Researchers have unveiled the RNF41 protein as a potential new therapeutic target in the battle against two chronic liver diseases: cirrhosis and liver inflammation. The study, led by researcher Pedro Melgar-Lesmes from the Department of Biomedicine at the University of Barcelona, has opened new doors to understanding liver disease and developing targeted treatments. The findings were published in the journal Science Translational Medicine.
The study focuses on the role of the Ring finger protein 41 (RNF41), which negatively regulates proinflammatory cytokines and receptors. The precise role of macrophage RNF41 in liver cirrhosis was previously unknown. The team discovered that RNF41 expression is down-regulated in macrophages recruited to the liver in both mice and human patients with cirrhosis. Prolonged inflammation has been found to progressively reduce macrophage RNF41 expression.
The research also includes the design of a macrophage-selective gene therapy with dendrimer-graphite nanoparticles (DGNPs) to explore the effects of macrophage RNF41 restoration and depletion in liver fibrosis and regeneration. The results revealed that RNF41 expression induced by DGNP-conjugated plasmids ameliorated liver fibrosis, reduced liver injury, and stimulated hepatic regeneration in fibrotic mice with or without hepatectomy. These therapeutic effects were mainly mediated by the induction of insulin-like growth factor.
Conversely, depletion of macrophage RNF41 worsened inflammation, fibrosis, hepatic damage, and survival, highlighting the critical role of this protein in the control of hepatic inflammation, fibrosis, and regeneration.
The study could lead to the design of drugs that enhance the production of RNF41 protein in macrophages, the defensive cells of the immune system that play an essential role in liver damage response and chronic liver disease progression.
Pedro Melgar-Lesmes, a member of various renowned research institutes including IDIBAPS, CIBEREHD, and MIT, emphasised the importance of this discovery: “This potential therapeutic target represents a new master regulator of the role of macrophages in the control of chronic liver diseases and other diseases characterised by inflammation and fibrosis.”
An innovative methodology involving dendrimer-graphite nanoparticles (DGNPs) and specific isolation of macrophages using magnetic spheres bound to antibodies (MACS) was used to achieve these results. This demonstrated that the nanoparticles are effective in selective gene therapy in inflamed macrophages in fibrotic liver.

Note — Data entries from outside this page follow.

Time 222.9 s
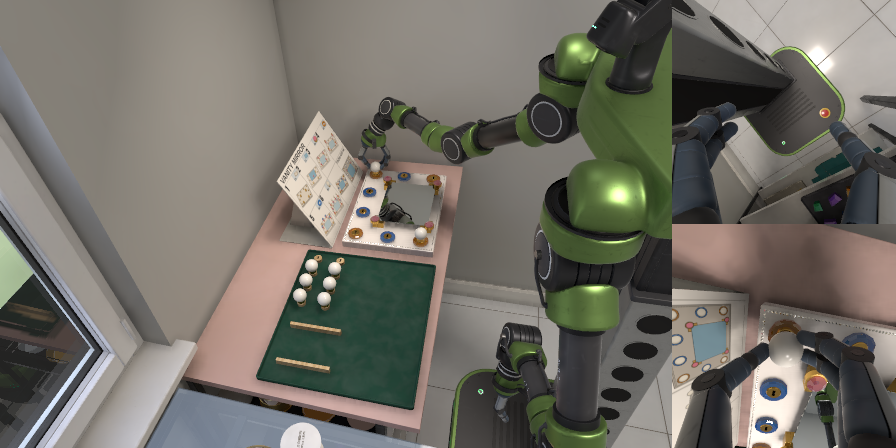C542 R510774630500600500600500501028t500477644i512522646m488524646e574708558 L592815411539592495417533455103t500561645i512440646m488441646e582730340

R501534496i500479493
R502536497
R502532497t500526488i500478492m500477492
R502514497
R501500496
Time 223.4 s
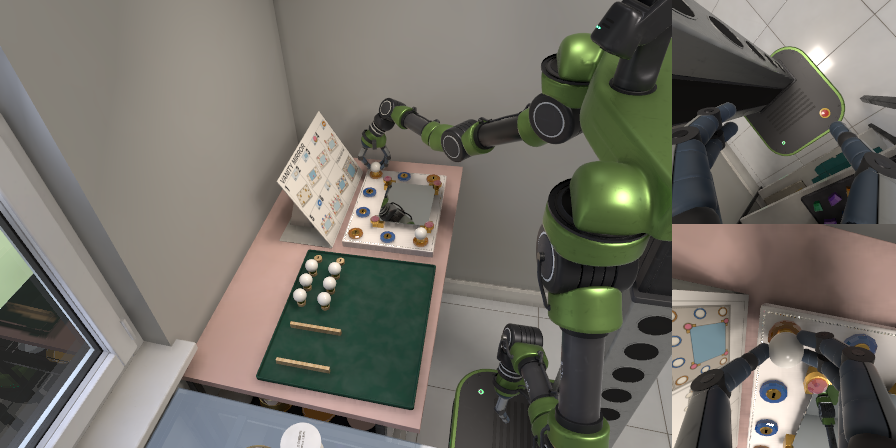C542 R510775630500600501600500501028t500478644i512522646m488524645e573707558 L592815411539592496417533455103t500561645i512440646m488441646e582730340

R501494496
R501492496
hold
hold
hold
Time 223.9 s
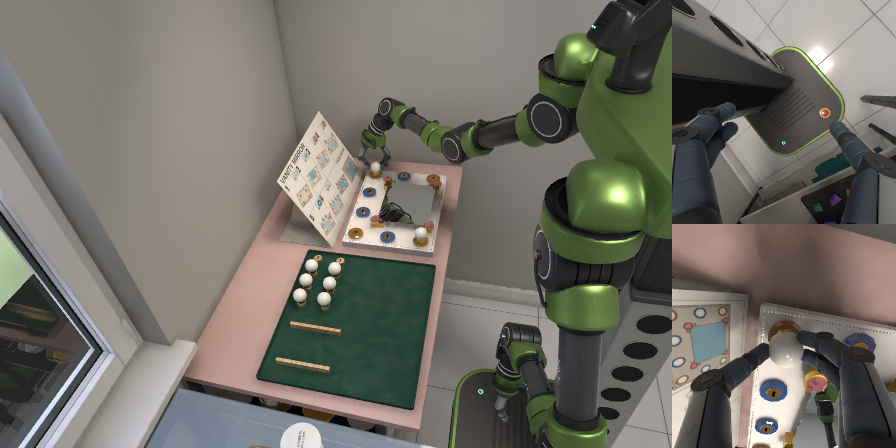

In vitro studies also confirmed that if RNF41 protein disappears in macrophages of fibrotic mouse livers, it triggers a storm of inflammatory cytokines leading to increased fibrosis, liver damage, and some mortality. “This tells us that RNF41 protein is necessary to overcome fibrosis and chronic inflammation in liver disease”, explained Melgar-Lesmes.
The team’s future research will focus on identifying the proteins that control the RNF41 protein in macrophages. This could allow for the design of new drugs to increase the expression of this vital protein in macrophage regulation.
The study marks a significant step forward in the field of hepatic research. By identifying and exploring the RNF41 protein’s role in liver fibrosis and inflammation, the researchers have provided a rationale for therapeutic strategies in chronic liver disease and potentially other inflammation and fibrosis-related diseases.
The breakthrough paves the way for new treatments that could have a profound impact on patients suffering from chronic liver conditions, offering hope for more effective interventions and improved quality of life. It underscores the importance of understanding the complex roles that specific proteins play in disease processes and highlights the potential for targeted, innovative therapies in managing chronic liver diseases.